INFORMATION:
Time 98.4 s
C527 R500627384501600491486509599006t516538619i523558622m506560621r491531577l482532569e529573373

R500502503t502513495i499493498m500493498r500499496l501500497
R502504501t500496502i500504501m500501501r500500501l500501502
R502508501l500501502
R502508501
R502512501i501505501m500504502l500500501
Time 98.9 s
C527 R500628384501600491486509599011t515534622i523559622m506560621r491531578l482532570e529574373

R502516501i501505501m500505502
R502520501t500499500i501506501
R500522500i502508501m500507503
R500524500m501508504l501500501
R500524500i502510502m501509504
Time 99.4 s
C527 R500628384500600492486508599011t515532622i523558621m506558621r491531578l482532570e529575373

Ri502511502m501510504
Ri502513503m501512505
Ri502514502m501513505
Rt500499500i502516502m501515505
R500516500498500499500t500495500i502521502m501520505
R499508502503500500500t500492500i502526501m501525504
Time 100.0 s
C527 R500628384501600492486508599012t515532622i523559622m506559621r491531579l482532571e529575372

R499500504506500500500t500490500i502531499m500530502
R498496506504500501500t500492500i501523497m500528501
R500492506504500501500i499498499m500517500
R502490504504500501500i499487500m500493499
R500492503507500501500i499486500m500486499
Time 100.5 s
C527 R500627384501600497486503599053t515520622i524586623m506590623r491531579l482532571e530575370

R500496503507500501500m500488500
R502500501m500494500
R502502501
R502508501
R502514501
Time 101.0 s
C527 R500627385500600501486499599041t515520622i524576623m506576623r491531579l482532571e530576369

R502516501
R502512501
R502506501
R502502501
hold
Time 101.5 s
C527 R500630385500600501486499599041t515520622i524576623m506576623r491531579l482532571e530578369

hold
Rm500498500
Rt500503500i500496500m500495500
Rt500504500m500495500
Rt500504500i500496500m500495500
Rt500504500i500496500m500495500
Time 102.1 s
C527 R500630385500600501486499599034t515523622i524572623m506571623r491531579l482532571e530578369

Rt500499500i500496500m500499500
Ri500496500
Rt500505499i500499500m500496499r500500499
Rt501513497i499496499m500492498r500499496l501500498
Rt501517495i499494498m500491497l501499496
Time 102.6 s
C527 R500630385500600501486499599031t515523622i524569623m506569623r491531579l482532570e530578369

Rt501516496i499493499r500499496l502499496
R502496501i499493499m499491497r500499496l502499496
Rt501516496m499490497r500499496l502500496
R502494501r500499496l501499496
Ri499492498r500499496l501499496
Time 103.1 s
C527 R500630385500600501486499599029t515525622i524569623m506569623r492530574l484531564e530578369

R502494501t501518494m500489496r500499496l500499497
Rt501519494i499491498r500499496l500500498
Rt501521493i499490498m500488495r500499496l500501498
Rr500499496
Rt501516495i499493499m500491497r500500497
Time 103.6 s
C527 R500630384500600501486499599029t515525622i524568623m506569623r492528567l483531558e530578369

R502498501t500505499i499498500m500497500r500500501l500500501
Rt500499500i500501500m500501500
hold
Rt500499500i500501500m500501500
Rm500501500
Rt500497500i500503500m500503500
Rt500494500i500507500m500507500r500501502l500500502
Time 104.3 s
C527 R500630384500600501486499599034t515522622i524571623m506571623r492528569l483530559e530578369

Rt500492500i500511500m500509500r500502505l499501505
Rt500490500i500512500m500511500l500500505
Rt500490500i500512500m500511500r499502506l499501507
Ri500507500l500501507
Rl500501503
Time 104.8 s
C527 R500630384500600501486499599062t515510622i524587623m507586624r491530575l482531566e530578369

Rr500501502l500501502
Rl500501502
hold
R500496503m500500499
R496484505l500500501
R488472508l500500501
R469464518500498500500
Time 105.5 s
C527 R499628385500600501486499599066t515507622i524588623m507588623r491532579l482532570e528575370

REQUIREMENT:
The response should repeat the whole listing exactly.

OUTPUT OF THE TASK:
Time 98.4 s
C527 R500627384501600491486509599006t516538619i523558622m506560621r491531577l482532569e529573373

R500502503t502513495i499493498m500493498r500499496l501500497
R502504501t500496502i500504501m500501501r500500501l500501502
R502508501l500501502
R502508501
R502512501i501505501m500504502l500500501
Time 98.9 s
C527 R500628384501600491486509599011t515534622i523559622m506560621r491531578l482532570e529574373

R502516501i501505501m500505502
R502520501t500499500i501506501
R500522500i502508501m500507503
R500524500m501508504l501500501
R500524500i502510502m501509504
Time 99.4 s
C527 R500628384500600492486508599011t515532622i523558621m506558621r491531578l482532570e529575373

Ri502511502m501510504
Ri502513503m501512505
Ri502514502m501513505
Rt500499500i502516502m501515505
R500516500498500499500t500495500i502521502m501520505
R499508502503500500500t500492500i502526501m501525504
Time 100.0 s
C527 R500628384501600492486508599012t515532622i523559622m506559621r491531579l482532571e529575372

R499500504506500500500t500490500i502531499m500530502
R498496506504500501500t500492500i501523497m500528501
R500492506504500501500i499498499m500517500
R502490504504500501500i499487500m500493499
R500492503507500501500i499486500m500486499
Time 100.5 s
C527 R500627384501600497486503599053t515520622i524586623m506590623r491531579l482532571e530575370

R500496503507500501500m500488500
R502500501m500494500
R502502501
R502508501
R502514501
Time 101.0 s
C527 R500627385500600501486499599041t515520622i524576623m506576623r491531579l482532571e530576369

R502516501
R502512501
R502506501
R502502501
hold
Time 101.5 s
C527 R500630385500600501486499599041t515520622i524576623m506576623r491531579l482532571e530578369

hold
Rm500498500
Rt500503500i500496500m500495500
Rt500504500m500495500
Rt500504500i500496500m500495500
Rt500504500i500496500m500495500
Time 102.1 s
C527 R500630385500600501486499599034t515523622i524572623m506571623r491531579l482532571e530578369

Rt500499500i500496500m500499500
Ri500496500
Rt500505499i500499500m500496499r500500499
Rt501513497i499496499m500492498r500499496l501500498
Rt501517495i499494498m500491497l501499496
Time 102.6 s
C527 R500630385500600501486499599031t515523622i524569623m506569623r491531579l482532570e530578369

Rt501516496i499493499r500499496l502499496
R502496501i499493499m499491497r500499496l502499496
Rt501516496m499490497r500499496l502500496
R502494501r500499496l501499496
Ri499492498r500499496l501499496
Time 103.1 s
C527 R500630385500600501486499599029t515525622i524569623m506569623r492530574l484531564e530578369

R502494501t501518494m500489496r500499496l500499497
Rt501519494i499491498r500499496l500500498
Rt501521493i499490498m500488495r500499496l500501498
Rr500499496
Rt501516495i499493499m500491497r500500497
Time 103.6 s
C527 R500630384500600501486499599029t515525622i524568623m506569623r492528567l483531558e530578369

R502498501t500505499i499498500m500497500r500500501l500500501
Rt500499500i500501500m500501500
hold
Rt500499500i500501500m500501500
Rm500501500
Rt500497500i500503500m500503500
Rt500494500i500507500m500507500r500501502l500500502
Time 104.3 s
C527 R500630384500600501486499599034t515522622i524571623m506571623r492528569l483530559e530578369

Rt500492500i500511500m500509500r500502505l499501505
Rt500490500i500512500m500511500l500500505
Rt500490500i500512500m500511500r499502506l499501507
Ri500507500l500501507
Rl500501503
Time 104.8 s
C527 R500630384500600501486499599062t515510622i524587623m507586624r491530575l482531566e530578369

Rr500501502l500501502
Rl500501502
hold
R500496503m500500499
R496484505l500500501
R488472508l500500501
R469464518500498500500
Time 105.5 s
C527 R499628385500600501486499599066t515507622i524588623m507588623r491532579l482532570e528575370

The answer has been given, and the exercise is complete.